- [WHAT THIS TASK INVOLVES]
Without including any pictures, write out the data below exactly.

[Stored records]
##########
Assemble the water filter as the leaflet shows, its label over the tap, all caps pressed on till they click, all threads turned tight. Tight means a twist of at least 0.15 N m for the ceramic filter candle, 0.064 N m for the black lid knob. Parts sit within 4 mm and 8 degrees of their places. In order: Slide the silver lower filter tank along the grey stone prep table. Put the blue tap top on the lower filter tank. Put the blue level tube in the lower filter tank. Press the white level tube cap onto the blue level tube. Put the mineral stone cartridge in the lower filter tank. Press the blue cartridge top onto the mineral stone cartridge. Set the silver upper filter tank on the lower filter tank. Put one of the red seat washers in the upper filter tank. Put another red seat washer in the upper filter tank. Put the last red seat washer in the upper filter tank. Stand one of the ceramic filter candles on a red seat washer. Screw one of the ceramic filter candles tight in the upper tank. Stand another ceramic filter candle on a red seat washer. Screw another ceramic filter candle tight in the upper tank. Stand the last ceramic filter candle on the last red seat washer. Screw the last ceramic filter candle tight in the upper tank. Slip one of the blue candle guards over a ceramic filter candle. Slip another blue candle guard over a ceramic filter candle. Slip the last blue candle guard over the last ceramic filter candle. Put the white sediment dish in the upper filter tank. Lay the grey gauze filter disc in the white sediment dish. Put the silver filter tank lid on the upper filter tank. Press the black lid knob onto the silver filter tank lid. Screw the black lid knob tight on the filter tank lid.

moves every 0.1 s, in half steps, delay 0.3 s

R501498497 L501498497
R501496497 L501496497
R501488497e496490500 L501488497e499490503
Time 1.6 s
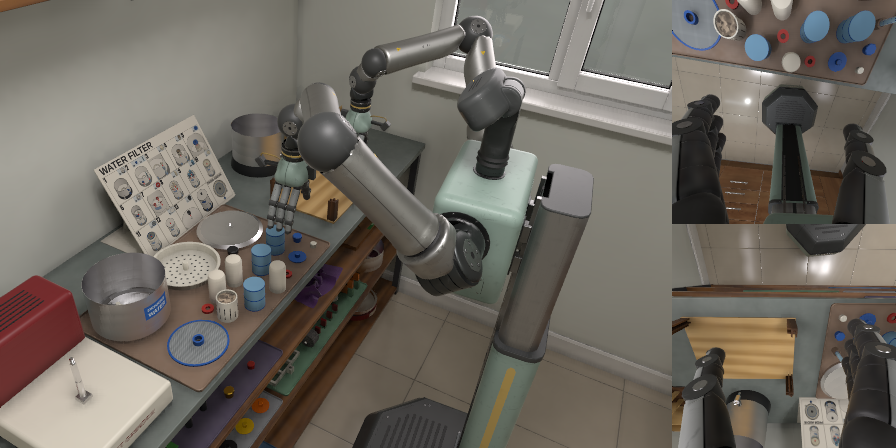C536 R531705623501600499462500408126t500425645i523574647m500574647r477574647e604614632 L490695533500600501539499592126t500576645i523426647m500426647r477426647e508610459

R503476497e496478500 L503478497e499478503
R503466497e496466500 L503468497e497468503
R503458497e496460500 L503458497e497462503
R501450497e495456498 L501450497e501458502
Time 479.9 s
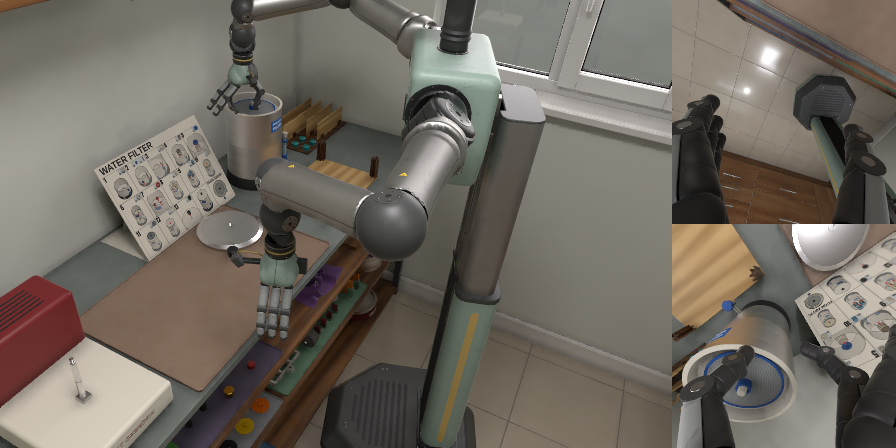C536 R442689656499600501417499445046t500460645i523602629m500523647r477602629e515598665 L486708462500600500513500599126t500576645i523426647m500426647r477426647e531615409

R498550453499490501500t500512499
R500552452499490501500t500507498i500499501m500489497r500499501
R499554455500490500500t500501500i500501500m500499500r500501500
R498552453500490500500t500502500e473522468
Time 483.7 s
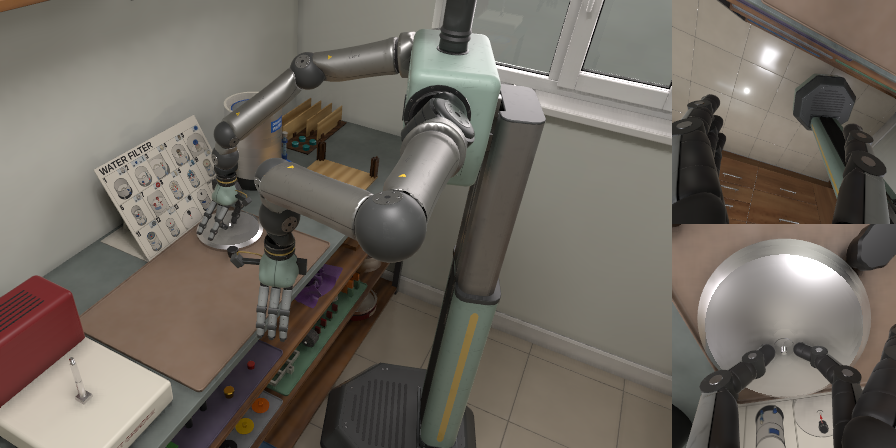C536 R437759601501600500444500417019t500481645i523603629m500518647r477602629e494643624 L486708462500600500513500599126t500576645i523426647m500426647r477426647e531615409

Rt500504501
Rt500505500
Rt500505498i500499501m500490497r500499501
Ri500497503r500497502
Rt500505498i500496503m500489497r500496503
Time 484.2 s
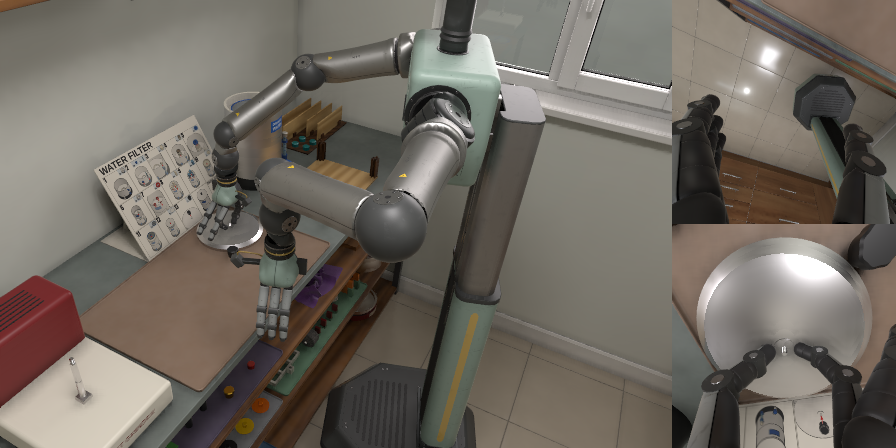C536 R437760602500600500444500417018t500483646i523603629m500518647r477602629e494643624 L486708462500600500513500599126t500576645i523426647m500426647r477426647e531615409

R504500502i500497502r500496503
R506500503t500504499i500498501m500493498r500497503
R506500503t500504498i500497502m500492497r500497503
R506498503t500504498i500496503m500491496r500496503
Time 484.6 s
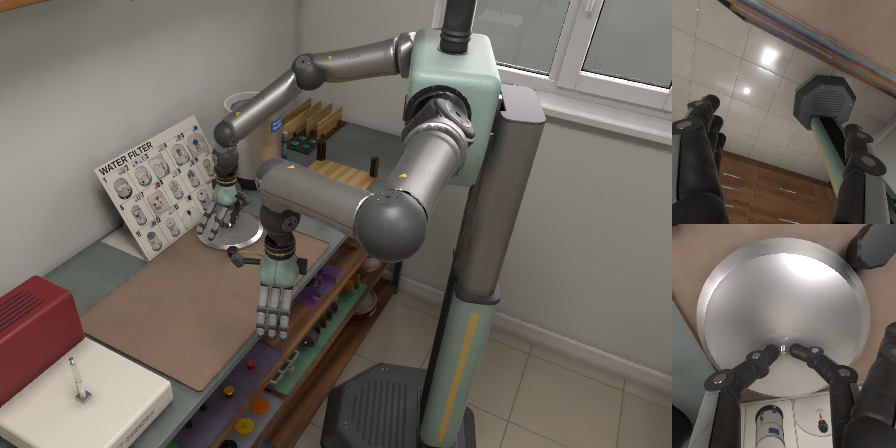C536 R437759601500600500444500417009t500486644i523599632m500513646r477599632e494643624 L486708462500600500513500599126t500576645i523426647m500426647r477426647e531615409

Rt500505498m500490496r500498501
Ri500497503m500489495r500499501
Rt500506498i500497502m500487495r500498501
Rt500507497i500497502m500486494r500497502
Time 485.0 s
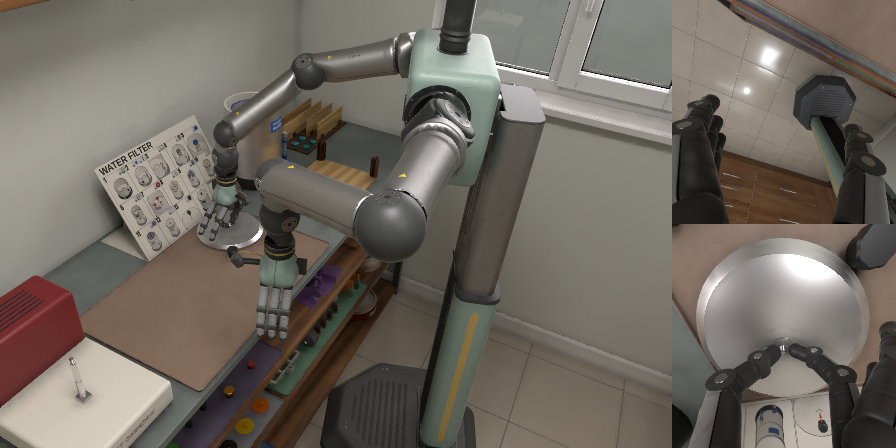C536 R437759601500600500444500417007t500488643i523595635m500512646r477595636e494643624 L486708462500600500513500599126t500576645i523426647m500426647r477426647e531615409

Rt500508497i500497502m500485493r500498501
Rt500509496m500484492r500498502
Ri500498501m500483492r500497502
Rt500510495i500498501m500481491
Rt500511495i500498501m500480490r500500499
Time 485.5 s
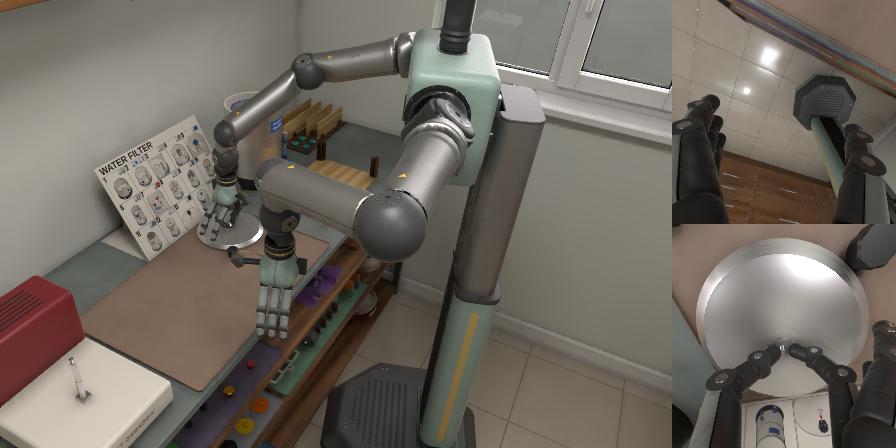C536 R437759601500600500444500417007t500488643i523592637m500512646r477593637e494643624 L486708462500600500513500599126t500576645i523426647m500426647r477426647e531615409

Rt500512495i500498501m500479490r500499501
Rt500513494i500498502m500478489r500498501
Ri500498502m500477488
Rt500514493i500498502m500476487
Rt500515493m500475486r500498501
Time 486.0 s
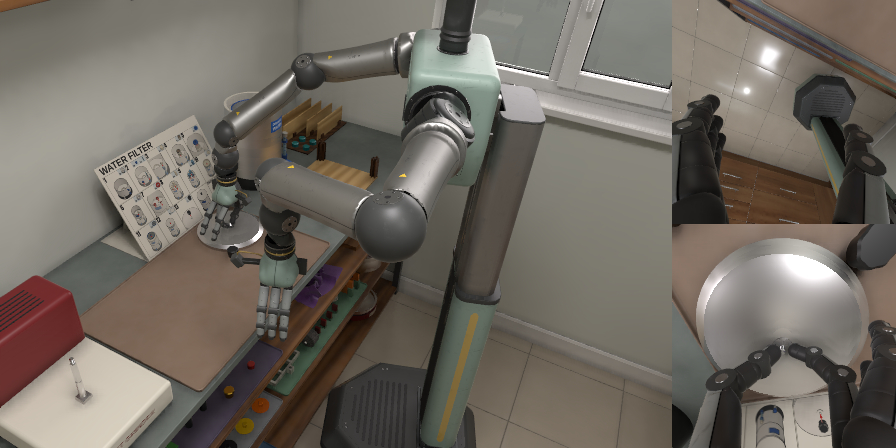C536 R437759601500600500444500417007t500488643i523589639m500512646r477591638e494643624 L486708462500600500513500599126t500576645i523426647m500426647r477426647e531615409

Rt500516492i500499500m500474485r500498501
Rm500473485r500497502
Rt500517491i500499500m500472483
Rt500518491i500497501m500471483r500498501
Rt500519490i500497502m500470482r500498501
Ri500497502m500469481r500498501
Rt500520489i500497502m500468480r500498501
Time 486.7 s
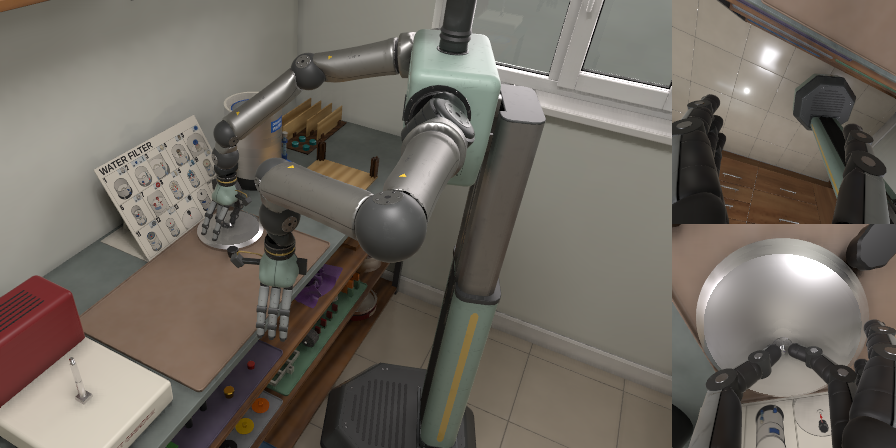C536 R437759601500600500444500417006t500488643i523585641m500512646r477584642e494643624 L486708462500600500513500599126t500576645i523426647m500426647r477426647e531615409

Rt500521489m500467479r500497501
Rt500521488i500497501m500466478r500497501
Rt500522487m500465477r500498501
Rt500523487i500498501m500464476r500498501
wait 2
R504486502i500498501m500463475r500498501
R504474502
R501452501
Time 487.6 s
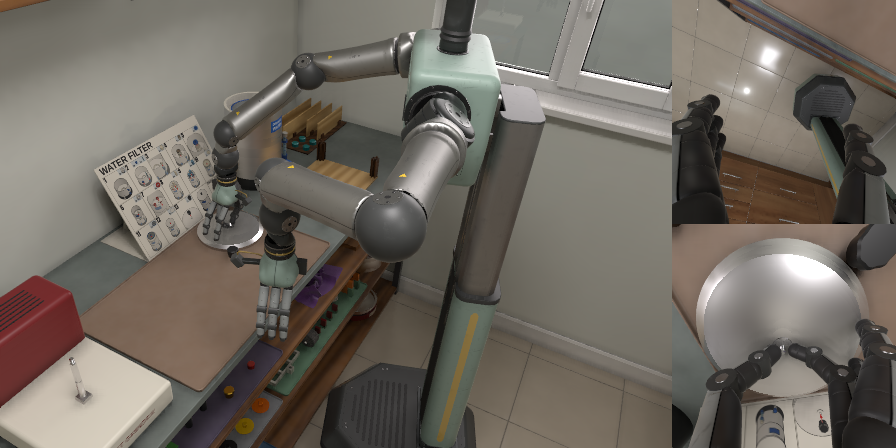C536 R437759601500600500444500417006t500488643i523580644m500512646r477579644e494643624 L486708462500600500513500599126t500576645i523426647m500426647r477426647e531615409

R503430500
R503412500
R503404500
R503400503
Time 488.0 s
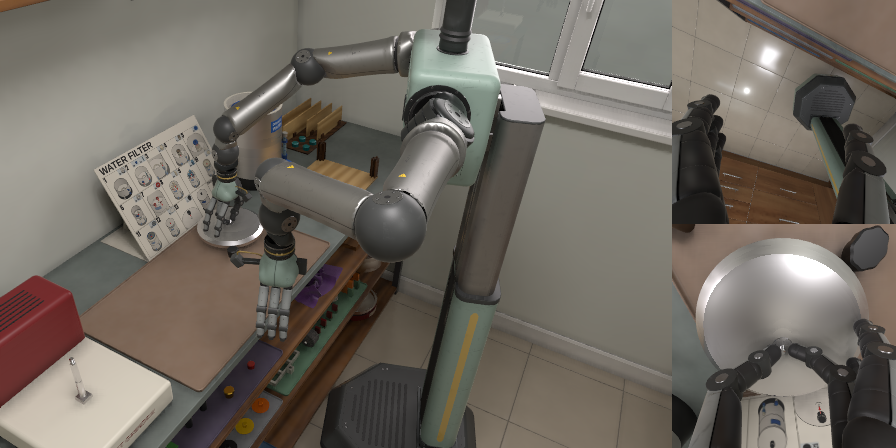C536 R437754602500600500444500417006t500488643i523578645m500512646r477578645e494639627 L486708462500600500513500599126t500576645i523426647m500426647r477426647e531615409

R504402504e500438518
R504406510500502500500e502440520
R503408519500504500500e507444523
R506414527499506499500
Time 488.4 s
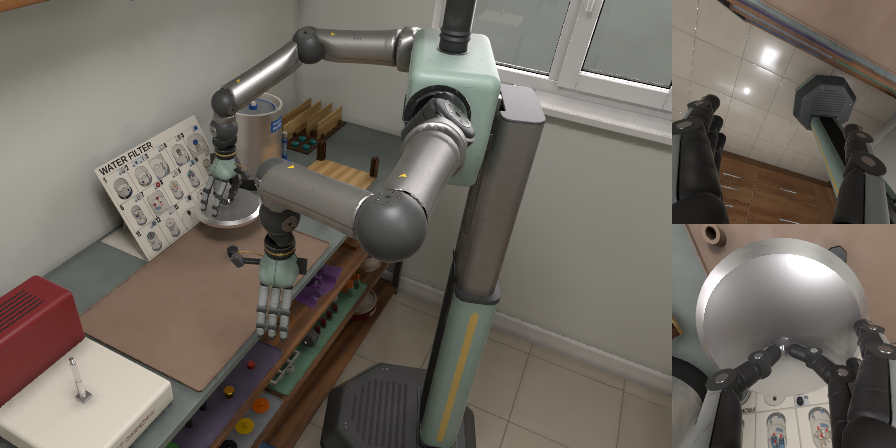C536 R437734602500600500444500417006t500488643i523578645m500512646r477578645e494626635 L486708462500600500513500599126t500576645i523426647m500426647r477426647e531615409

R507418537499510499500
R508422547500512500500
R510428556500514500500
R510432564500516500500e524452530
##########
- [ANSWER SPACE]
Assemble the water filter as the leaflet shows, its label over the tap, all caps pressed on till they click, all threads turned tight. Tight means a twist of at least 0.15 N m for the ceramic filter candle, 0.064 N m for the black lid knob. Parts sit within 4 mm and 8 degrees of their places. In order: Slide the silver lower filter tank along the grey stone prep table. Put the blue tap top on the lower filter tank. Put the blue level tube in the lower filter tank. Press the white level tube cap onto the blue level tube. Put the mineral stone cartridge in the lower filter tank. Press the blue cartridge top onto the mineral stone cartridge. Set the silver upper filter tank on the lower filter tank. Put one of the red seat washers in the upper filter tank. Put another red seat washer in the upper filter tank. Put the last red seat washer in the upper filter tank. Stand one of the ceramic filter candles on a red seat washer. Screw one of the ceramic filter candles tight in the upper tank. Stand another ceramic filter candle on a red seat washer. Screw another ceramic filter candle tight in the upper tank. Stand the last ceramic filter candle on the last red seat washer. Screw the last ceramic filter candle tight in the upper tank. Slip one of the blue candle guards over a ceramic filter candle. Slip another blue candle guard over a ceramic filter candle. Slip the last blue candle guard over the last ceramic filter candle. Put the white sediment dish in the upper filter tank. Lay the grey gauze filter disc in the white sediment dish. Put the silver filter tank lid on the upper filter tank. Press the black lid knob onto the silver filter tank lid. Screw the black lid knob tight on the filter tank lid.

moves every 0.1 s, in half steps, delay 0.3 s

R501498497 L501498497
R501496497 L501496497
R501488497e496490500 L501488497e499490503
Time 1.6 s
C536 R531705623501600499462500408126t500425645i523574647m500574647r477574647e604614632 L490695533500600501539499592126t500576645i523426647m500426647r477426647e508610459

R503476497e496478500 L503478497e499478503
R503466497e496466500 L503468497e497468503
R503458497e496460500 L503458497e497462503
R501450497e495456498 L501450497e501458502
Time 479.9 s
C536 R442689656499600501417499445046t500460645i523602629m500523647r477602629e515598665 L486708462500600500513500599126t500576645i523426647m500426647r477426647e531615409

R498550453499490501500t500512499
R500552452499490501500t500507498i500499501m500489497r500499501
R499554455500490500500t500501500i500501500m500499500r500501500
R498552453500490500500t500502500e473522468
Time 483.7 s
C536 R437759601501600500444500417019t500481645i523603629m500518647r477602629e494643624 L486708462500600500513500599126t500576645i523426647m500426647r477426647e531615409

Rt500504501
Rt500505500
Rt500505498i500499501m500490497r500499501
Ri500497503r500497502
Rt500505498i500496503m500489497r500496503
Time 484.2 s
C536 R437760602500600500444500417018t500483646i523603629m500518647r477602629e494643624 L486708462500600500513500599126t500576645i523426647m500426647r477426647e531615409

R504500502i500497502r500496503
R506500503t500504499i500498501m500493498r500497503
R506500503t500504498i500497502m500492497r500497503
R506498503t500504498i500496503m500491496r500496503
Time 484.6 s
C536 R437759601500600500444500417009t500486644i523599632m500513646r477599632e494643624 L486708462500600500513500599126t500576645i523426647m500426647r477426647e531615409

Rt500505498m500490496r500498501
Ri500497503m500489495r500499501
Rt500506498i500497502m500487495r500498501
Rt500507497i500497502m500486494r500497502
Time 485.0 s
C536 R437759601500600500444500417007t500488643i523595635m500512646r477595636e494643624 L486708462500600500513500599126t500576645i523426647m500426647r477426647e531615409

Rt500508497i500497502m500485493r500498501
Rt500509496m500484492r500498502
Ri500498501m500483492r500497502
Rt500510495i500498501m500481491
Rt500511495i500498501m500480490r500500499
Time 485.5 s
C536 R437759601500600500444500417007t500488643i523592637m500512646r477593637e494643624 L486708462500600500513500599126t500576645i523426647m500426647r477426647e531615409

Rt500512495i500498501m500479490r500499501
Rt500513494i500498502m500478489r500498501
Ri500498502m500477488
Rt500514493i500498502m500476487
Rt500515493m500475486r500498501
Time 486.0 s
C536 R437759601500600500444500417007t500488643i523589639m500512646r477591638e494643624 L486708462500600500513500599126t500576645i523426647m500426647r477426647e531615409

Rt500516492i500499500m500474485r500498501
Rm500473485r500497502
Rt500517491i500499500m500472483
Rt500518491i500497501m500471483r500498501
Rt500519490i500497502m500470482r500498501
Ri500497502m500469481r500498501
Rt500520489i500497502m500468480r500498501
Time 486.7 s
C536 R437759601500600500444500417006t500488643i523585641m500512646r477584642e494643624 L486708462500600500513500599126t500576645i523426647m500426647r477426647e531615409

Rt500521489m500467479r500497501
Rt500521488i500497501m500466478r500497501
Rt500522487m500465477r500498501
Rt500523487i500498501m500464476r500498501
wait 2
R504486502i500498501m500463475r500498501
R504474502
R501452501
Time 487.6 s
C536 R437759601500600500444500417006t500488643i523580644m500512646r477579644e494643624 L486708462500600500513500599126t500576645i523426647m500426647r477426647e531615409

R503430500
R503412500
R503404500
R503400503
Time 488.0 s
C536 R437754602500600500444500417006t500488643i523578645m500512646r477578645e494639627 L486708462500600500513500599126t500576645i523426647m500426647r477426647e531615409

R504402504e500438518
R504406510500502500500e502440520
R503408519500504500500e507444523
R506414527499506499500
Time 488.4 s
C536 R437734602500600500444500417006t500488643i523578645m500512646r477578645e494626635 L486708462500600500513500599126t500576645i523426647m500426647r477426647e531615409

R507418537499510499500
R508422547500512500500
R510428556500514500500
R510432564500516500500e524452530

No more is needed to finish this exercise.